3. Find your ‘Magic Market Graph.’ How do you know you are going to get the sales you think you are? Replace as many assumptions as you can with evidence. Your sales are good, but with investment comes the requirement of return — so why is it that you are going to grow? For me, in my water companies, there is a well-known data point that shows a graph of the diverging demand over supply globally for the next 35 years. Find your version of this. And add details. More on this in my book too.


4. Who’s money, is it? Get your stakeholders’ expectations aligned. Both as the money lands and also where it’s being invested, and when it starts to pile up, where is it going? It’s amazing to me how this is not answered for companies/startups and is a reason cash burn happens. Let’s prevent cash fires!


5. If you can’t make it work on paper, it’s unlikely you’re going to make it work in reality. In fact, I say, do not go forward if paper doesn’t work. This means running a complete set of financial statements complete with investments and into the future at least 5 years. So many in the professional world think five years is over kill, its not. You need to simulate when your assets are going to be replaced and demonstrate that your business is robust enough to replace them, pay the creditors, and get you a return. It’s an easy mistake to unconsciously show a robust plan, but not account for asset replacement. In fact, a ten-year horizon is good just for this reason. A longer horizon also pushes you to account for your human resources plan at an earlier stage: this way you’re proactive in these investments, not reactive.

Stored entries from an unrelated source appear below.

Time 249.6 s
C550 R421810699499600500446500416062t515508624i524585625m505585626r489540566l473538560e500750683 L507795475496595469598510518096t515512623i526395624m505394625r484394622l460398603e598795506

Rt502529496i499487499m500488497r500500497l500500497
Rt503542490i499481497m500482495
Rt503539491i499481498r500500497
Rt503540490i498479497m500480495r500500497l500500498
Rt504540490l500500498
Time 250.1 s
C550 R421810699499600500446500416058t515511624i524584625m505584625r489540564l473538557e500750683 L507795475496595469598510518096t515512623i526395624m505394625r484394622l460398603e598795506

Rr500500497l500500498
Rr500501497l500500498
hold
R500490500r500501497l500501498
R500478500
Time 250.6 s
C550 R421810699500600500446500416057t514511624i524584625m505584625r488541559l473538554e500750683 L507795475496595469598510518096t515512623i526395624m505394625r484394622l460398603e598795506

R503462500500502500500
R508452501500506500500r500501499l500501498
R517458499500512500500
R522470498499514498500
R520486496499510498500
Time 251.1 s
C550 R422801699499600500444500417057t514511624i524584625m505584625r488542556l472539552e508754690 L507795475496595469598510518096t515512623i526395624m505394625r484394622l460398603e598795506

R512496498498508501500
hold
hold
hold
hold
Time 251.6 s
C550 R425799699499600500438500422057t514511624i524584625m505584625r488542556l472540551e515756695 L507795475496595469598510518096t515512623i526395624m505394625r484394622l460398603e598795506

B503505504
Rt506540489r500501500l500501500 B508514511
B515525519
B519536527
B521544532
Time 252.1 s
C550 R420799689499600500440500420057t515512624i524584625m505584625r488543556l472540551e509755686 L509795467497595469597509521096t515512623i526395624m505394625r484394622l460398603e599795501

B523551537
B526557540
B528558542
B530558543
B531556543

In ‘Funding Your Future — Beyond Banks’ I discuss how you test this to ensure all stakeholders are accounted for and run various futures that might happen. It's more than best/expected/worse cash. You must cover all requirements. The devil lives in your assumptions. Work very hard to back up assumptions with evidence from reality. And if you cannot, then establish a clear and realistic casual activity that will drive the result dependent on the assumption.